Well now we are happy to report that Centex has agreed to do exactly that.

From a letter the company sent out to homeowners on September 25:

Based on an independent review of the OE-34 panels, Centex is not confident in their long-term viability and safety. Because of this, we are pleased to inform you that we will replace all existing OE-34 solar panels with new solar panels at no cost to homeowners. This includes all homeowners who have previously had their systems repaired.

In short, we believe resuming repairs is simply not sufficient to address the issues with the original solar panel system. When repairs were suspended and investigations underway, all homeowners were instructed to turn off their systems. We remind you to continue to keep your solar system turned off until the new system is installed.

Our goal is to replace all existing solar panel systems by February 2014. This replacement schedule is aggressive, but we have retained several companies to conduct the necessary work that entails: removal of current solar system panels, installation of new roof tiles in their place, and installation of a new raised-panel solar system. We estimate that it will take approximately two days per home for the removal and installation process.
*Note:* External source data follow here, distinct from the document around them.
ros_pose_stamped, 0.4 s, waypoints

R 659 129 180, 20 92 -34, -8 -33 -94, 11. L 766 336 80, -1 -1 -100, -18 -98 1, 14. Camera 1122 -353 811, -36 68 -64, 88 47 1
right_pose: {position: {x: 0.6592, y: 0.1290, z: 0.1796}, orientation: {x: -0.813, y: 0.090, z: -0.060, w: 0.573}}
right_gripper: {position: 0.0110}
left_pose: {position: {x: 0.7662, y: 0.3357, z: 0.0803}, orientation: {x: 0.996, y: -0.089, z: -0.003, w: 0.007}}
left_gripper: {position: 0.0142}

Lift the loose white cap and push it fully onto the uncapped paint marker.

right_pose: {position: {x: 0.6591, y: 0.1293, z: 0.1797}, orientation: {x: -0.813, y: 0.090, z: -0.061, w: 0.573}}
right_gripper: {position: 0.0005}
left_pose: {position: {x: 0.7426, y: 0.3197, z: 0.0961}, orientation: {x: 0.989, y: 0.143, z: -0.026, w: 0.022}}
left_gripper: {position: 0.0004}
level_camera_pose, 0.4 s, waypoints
This is very good news indeed and we applaud the decision by Centex to take this step.  Finally these homeowners will have the “benefit of their bargain” and once again have the opportunity to live in a solar home.
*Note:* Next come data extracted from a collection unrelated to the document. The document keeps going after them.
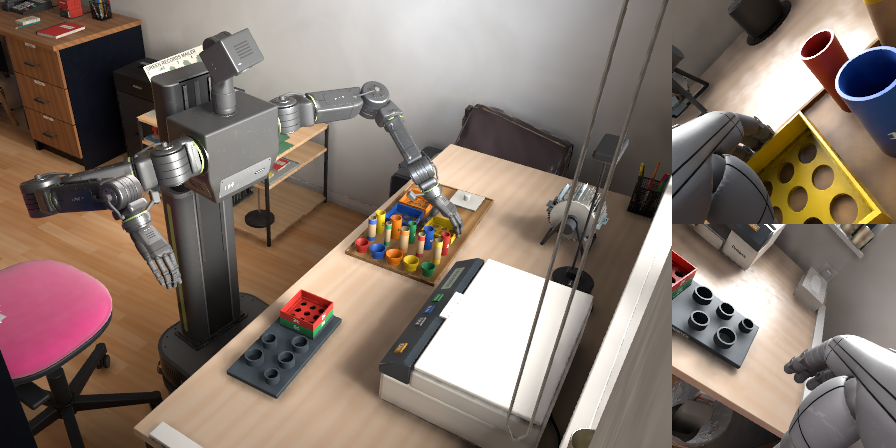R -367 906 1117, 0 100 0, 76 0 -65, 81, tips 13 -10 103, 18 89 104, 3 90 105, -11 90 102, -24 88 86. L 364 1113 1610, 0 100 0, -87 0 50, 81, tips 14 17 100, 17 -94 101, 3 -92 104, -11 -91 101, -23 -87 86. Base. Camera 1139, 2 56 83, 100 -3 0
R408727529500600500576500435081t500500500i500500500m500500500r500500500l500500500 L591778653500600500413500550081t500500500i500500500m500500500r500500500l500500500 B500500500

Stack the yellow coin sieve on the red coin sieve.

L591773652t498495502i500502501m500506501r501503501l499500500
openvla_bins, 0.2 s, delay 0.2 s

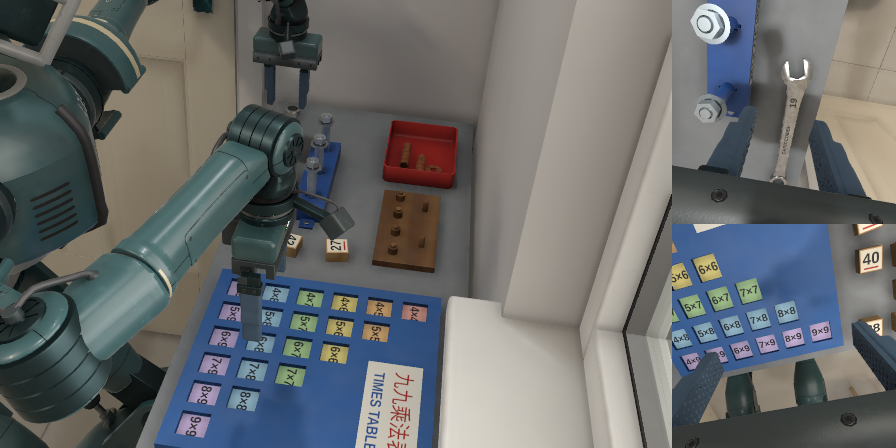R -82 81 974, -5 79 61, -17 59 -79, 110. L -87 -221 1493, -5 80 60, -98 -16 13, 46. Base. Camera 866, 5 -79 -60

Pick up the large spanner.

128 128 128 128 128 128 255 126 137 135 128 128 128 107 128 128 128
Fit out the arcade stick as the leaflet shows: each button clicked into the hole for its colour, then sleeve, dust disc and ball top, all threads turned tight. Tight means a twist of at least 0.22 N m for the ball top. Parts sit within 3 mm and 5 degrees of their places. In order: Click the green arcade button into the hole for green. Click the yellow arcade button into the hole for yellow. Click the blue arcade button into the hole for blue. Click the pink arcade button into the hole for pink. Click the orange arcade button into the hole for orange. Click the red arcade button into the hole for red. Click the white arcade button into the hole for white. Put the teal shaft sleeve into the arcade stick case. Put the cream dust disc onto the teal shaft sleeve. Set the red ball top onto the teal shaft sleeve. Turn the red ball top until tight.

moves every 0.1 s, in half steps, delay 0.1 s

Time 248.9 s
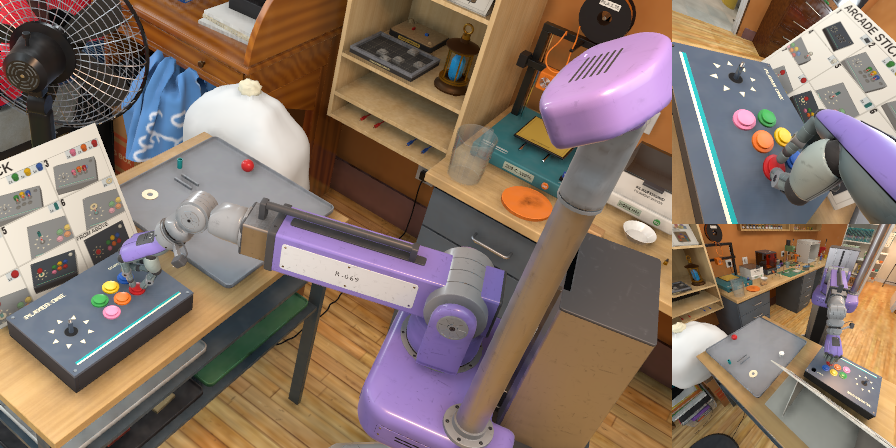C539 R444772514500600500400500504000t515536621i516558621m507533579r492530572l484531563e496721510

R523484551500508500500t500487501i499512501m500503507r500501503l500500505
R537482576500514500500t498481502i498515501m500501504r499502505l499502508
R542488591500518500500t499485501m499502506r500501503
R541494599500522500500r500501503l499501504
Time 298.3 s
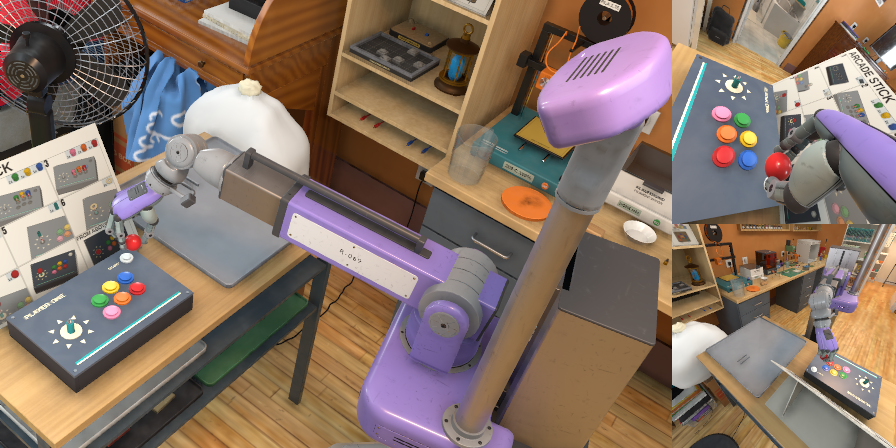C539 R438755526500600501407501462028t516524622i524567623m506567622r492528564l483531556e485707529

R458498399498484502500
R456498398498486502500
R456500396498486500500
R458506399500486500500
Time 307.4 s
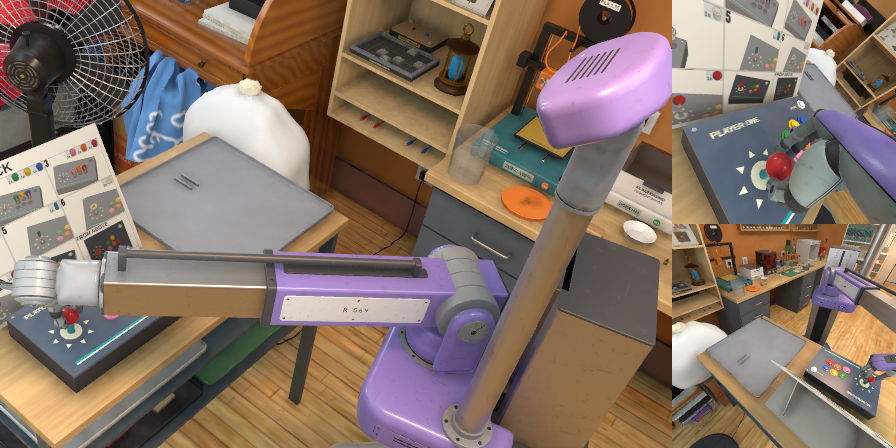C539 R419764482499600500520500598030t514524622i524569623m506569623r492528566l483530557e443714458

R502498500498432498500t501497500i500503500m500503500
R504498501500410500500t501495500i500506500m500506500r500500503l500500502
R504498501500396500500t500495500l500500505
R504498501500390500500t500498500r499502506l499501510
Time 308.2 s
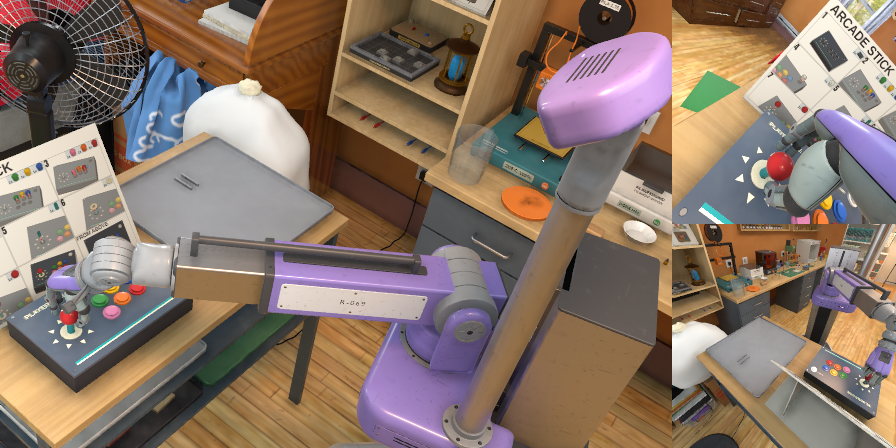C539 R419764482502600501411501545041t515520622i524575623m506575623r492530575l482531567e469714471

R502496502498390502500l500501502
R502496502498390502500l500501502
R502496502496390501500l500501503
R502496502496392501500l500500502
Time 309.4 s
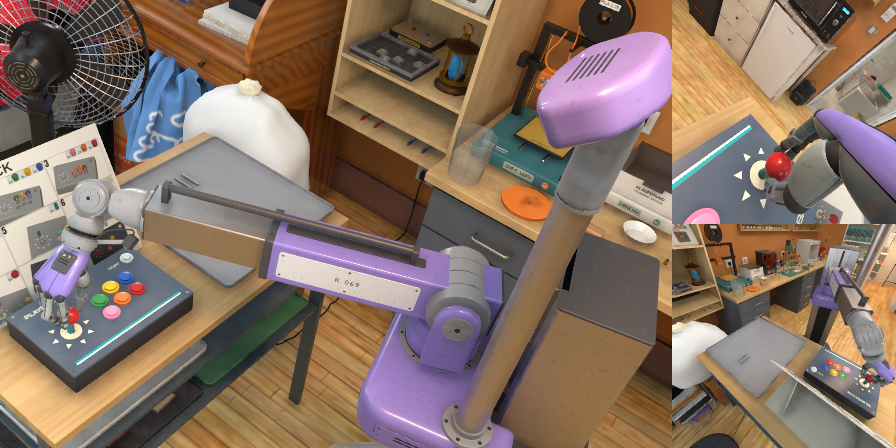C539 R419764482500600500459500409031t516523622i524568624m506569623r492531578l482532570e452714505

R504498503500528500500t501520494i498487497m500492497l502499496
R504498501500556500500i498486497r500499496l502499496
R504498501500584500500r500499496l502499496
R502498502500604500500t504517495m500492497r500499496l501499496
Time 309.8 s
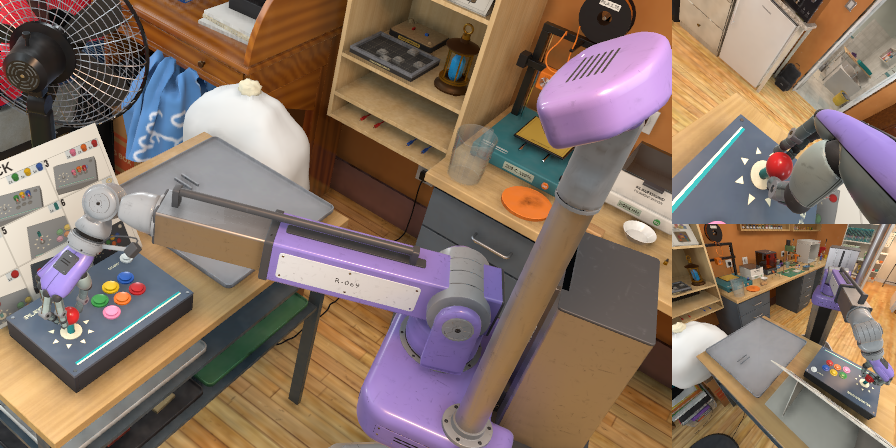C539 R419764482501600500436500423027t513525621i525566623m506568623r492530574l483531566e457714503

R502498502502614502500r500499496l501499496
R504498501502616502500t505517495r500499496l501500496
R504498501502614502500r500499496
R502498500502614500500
The letter identified the solar modules to be used as coming from either Hanwha or ET Solar and had links for more information about each of those.  Unfortunately, those links appear to be broken so we have uploaded the datasheets for the identified solar modules.  Here they are:

We will continue to monitor this story and we encourage affected homeowners to provide us with info about their experiences with this repair and replacement program in the comments below.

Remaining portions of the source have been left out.